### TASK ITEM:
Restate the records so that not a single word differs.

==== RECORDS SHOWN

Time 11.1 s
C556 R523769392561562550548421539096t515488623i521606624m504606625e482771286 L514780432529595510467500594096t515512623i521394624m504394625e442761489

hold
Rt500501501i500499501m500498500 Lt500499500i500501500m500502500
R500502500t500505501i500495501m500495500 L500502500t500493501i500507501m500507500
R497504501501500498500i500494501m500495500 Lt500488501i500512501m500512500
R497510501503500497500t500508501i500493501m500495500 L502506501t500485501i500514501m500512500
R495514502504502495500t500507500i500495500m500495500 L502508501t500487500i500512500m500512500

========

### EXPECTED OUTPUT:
Time 11.1 s
C556 R523769392561562550548421539096t515488623i521606624m504606625e482771286 L514780432529595510467500594096t515512623i521394624m504394625e442761489

hold
Rt500501501i500499501m500498500 Lt500499500i500501500m500502500
R500502500t500505501i500495501m500495500 L500502500t500493501i500507501m500507500
R497504501501500498500i500494501m500495500 Lt500488501i500512501m500512500
R497510501503500497500t500508501i500493501m500495500 L502506501t500485501i500514501m500512500
R495514502504502495500t500507500i500495500m500495500 L502508501t500487500i500512500m500512500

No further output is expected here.